Earlier this morning I tried writing a poem intended to use alternate ending 
glyphs.
 
I hope that readers will enjoy reading it. For reasons of correctness at the 
present time, I have used U+EE0F, which is from the Private Use Area, rather 
than U+FE0F, which is what would be used if my suggestion for accessing an 
alternate ending glyph ever becomes a formal proposal that later becomes 
accepted into regular Unicode.
 
A poem can express a picture
Such as a fjord's towering cliff
And a poem can have fine typography
Such as a flourishing, ending glyph
 
A poem can imagine great buildings
Constructed of stones rising high
With surrounding landscape suggested
With glyphs from a printer's pie
 
A poem can express ideas
Whatever ideas one may want
A poem can end with a flourish
An alternate glyph from a font
 
Some readers might like to know that I composed the poem directly using the 
computer rather than write it on paper. I used WordPad and keyed EE0F followed 
by Alt-x in order to enter the U+EE0F character. I checked the result using SC 
UniPad.
 
I had started with the intention of a single verse poem, the present first 
verse.
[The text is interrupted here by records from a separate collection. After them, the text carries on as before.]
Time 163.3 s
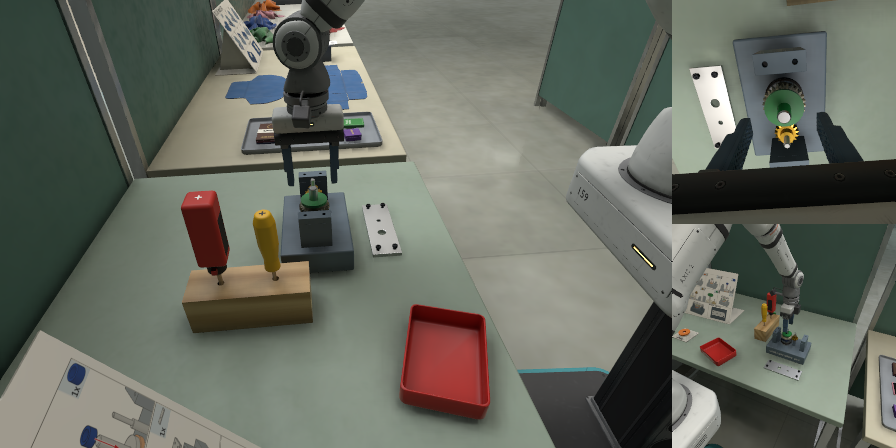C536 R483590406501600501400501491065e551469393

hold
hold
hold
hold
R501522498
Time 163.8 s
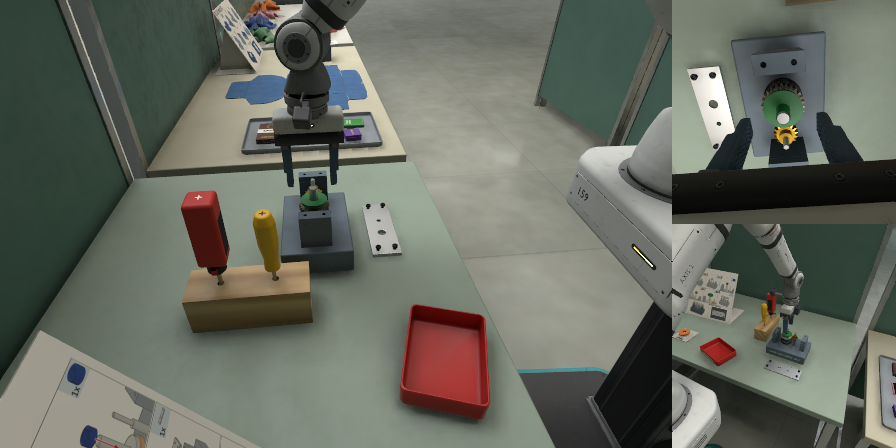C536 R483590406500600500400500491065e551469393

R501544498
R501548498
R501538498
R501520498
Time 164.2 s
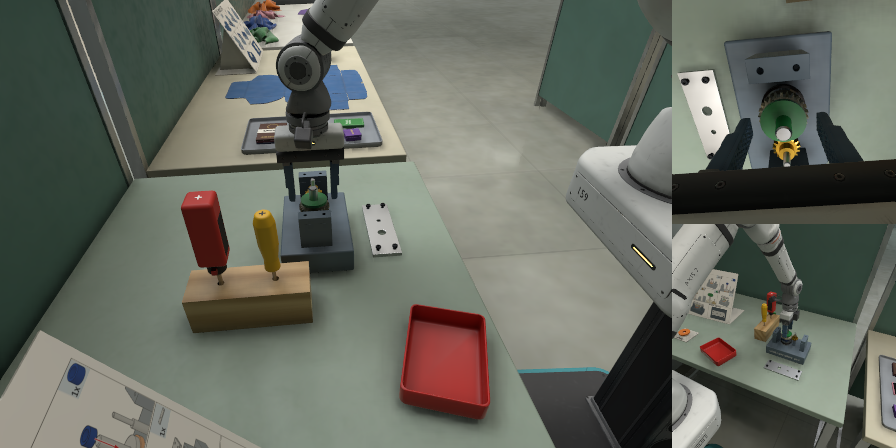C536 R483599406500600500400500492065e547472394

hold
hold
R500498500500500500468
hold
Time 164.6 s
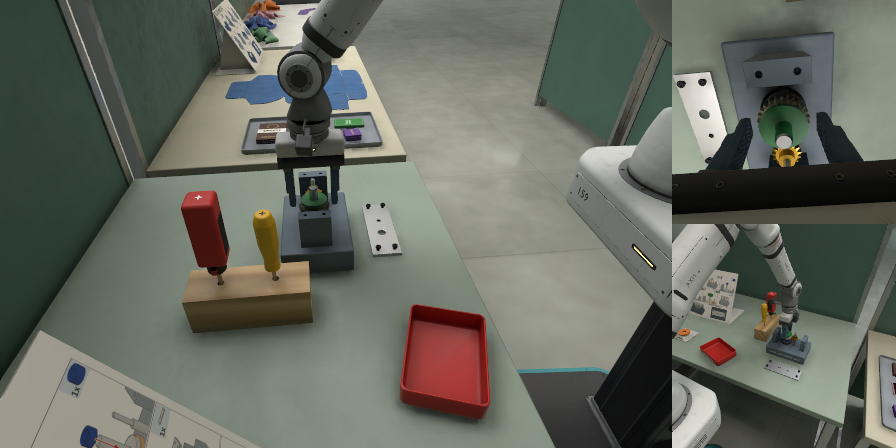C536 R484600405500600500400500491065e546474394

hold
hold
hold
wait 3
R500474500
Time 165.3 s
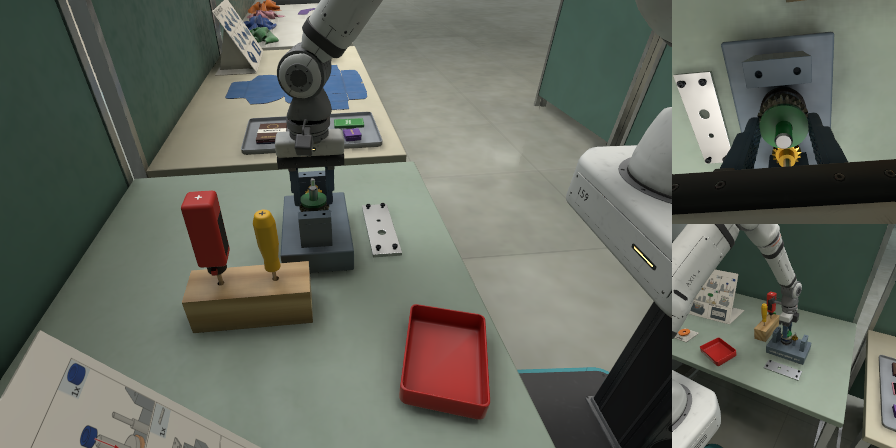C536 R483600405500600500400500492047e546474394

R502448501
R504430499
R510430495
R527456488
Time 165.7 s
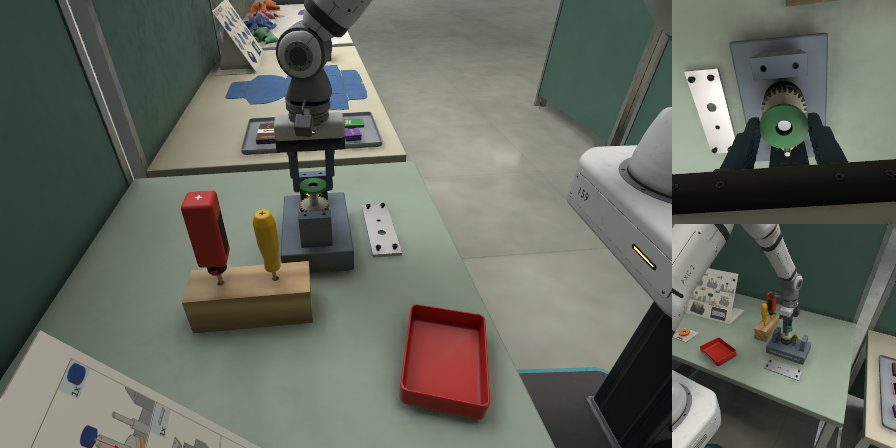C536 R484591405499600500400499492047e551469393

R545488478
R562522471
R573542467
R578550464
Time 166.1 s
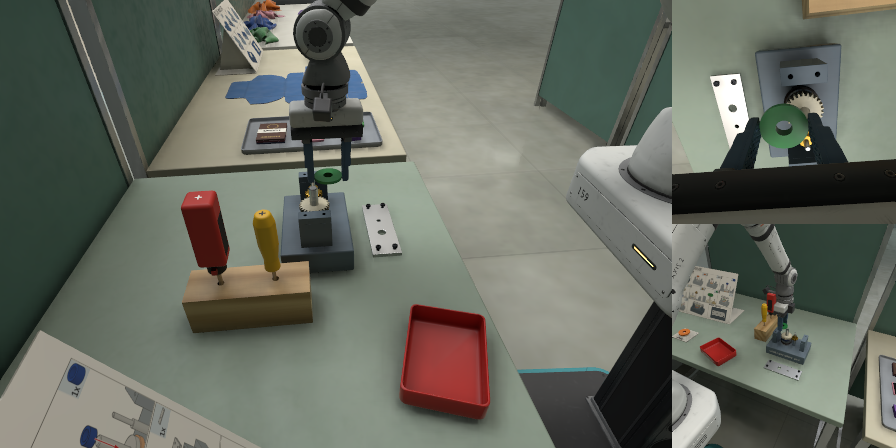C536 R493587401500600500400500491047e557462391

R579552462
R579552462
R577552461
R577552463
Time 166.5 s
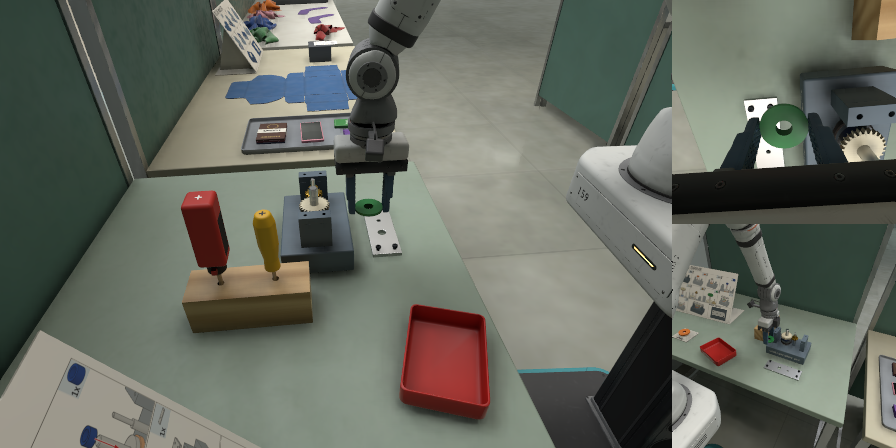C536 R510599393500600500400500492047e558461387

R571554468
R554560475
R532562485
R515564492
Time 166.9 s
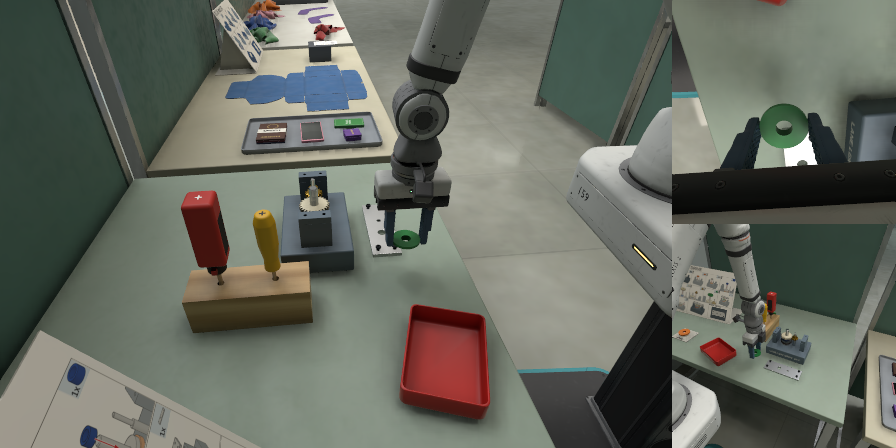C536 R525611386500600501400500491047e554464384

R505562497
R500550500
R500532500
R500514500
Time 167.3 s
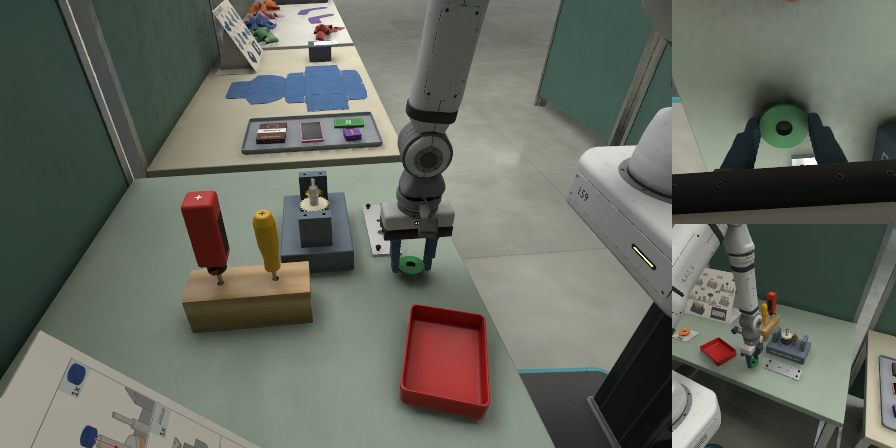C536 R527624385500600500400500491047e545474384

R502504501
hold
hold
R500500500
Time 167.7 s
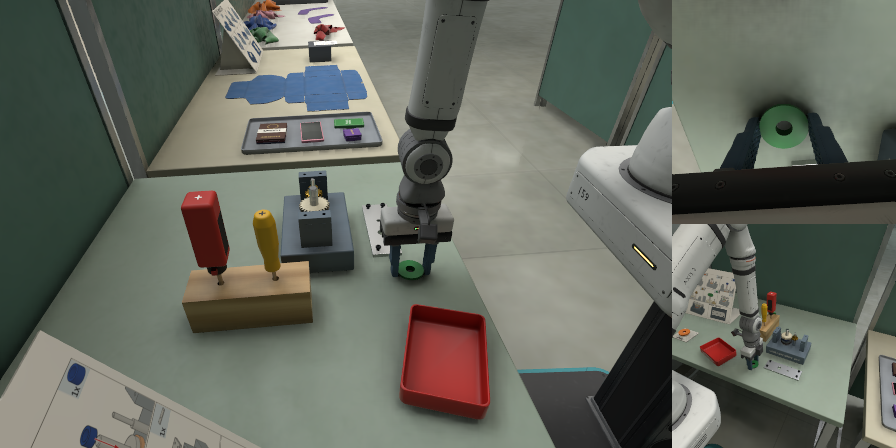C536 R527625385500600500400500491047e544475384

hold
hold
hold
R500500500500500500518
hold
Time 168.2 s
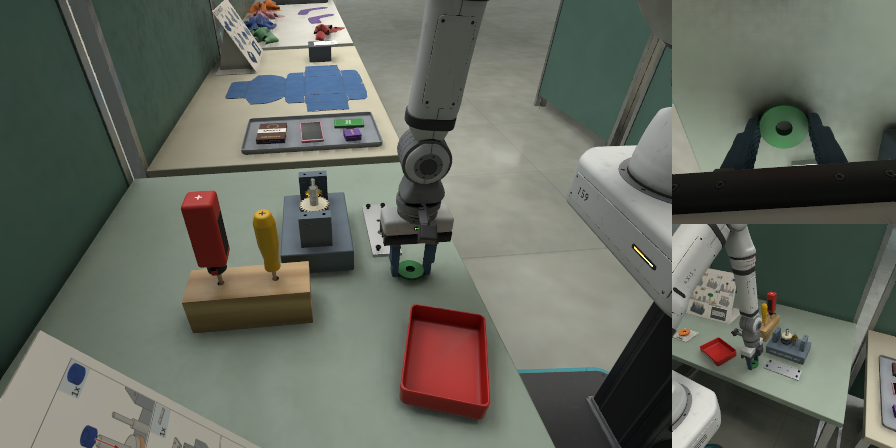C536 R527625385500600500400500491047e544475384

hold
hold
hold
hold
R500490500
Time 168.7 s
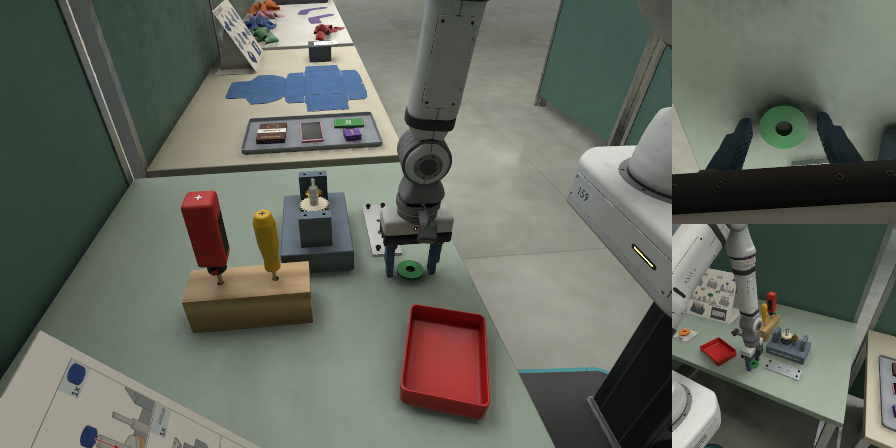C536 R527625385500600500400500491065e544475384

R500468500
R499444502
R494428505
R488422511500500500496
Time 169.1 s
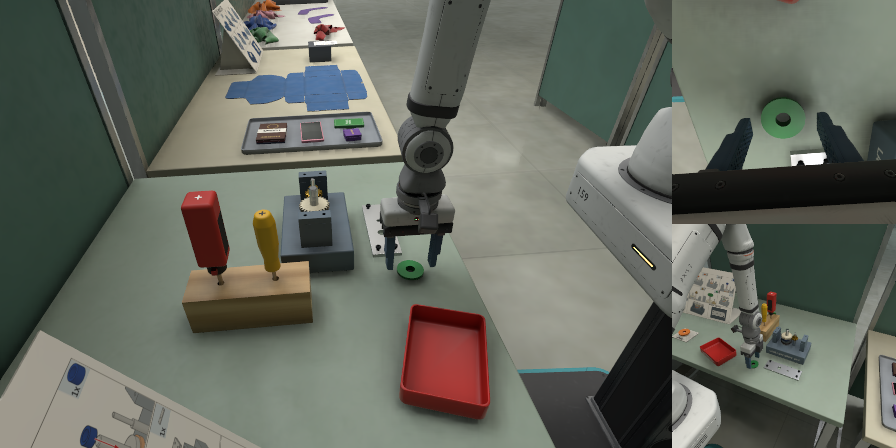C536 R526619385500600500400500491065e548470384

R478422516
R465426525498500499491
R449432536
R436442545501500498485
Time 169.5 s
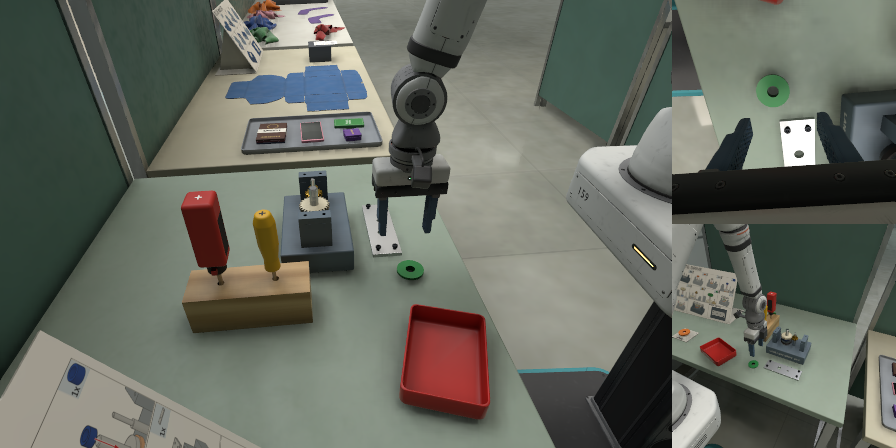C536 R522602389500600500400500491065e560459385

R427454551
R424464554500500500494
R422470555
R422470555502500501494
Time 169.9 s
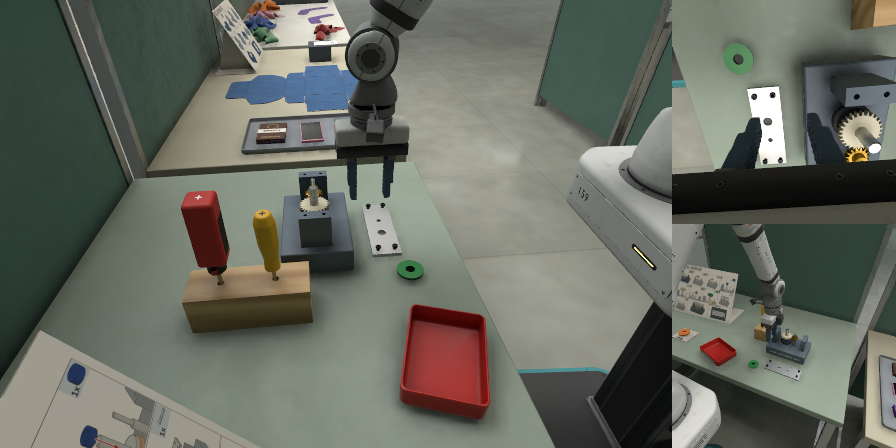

I then added a second verse, which is the present third verse. I then 
realized that I had not used an alternate ending e, so I wrote a third verse. I 
then decided that the newly written verse should become the second verse.
 
When entering pie I found that I needed to type pie then a space then EE0F 
then Alt-x and then delete the space.
 
I am aware that I have used a basic apostrophe. I thought of using a 9-style 
apostrophe yet was concerned that it might not get through the system. If 
anyone does try typesetting the poem, please use the 9-style apostrophe: 
indeed, a desktop publishing package might well change it automatically.
 
A helpful experiment would be for an advanced format font to be made that 
recognises the sequences and glyph substitutes the alternate ending glyphs when 
the plain text is pasted into an appropriate application program.
 
Readers who would like to try writing their own poems, or indeed prose, using 
an U+EE0F to indicate an alternate ending glyph are welcome to do so.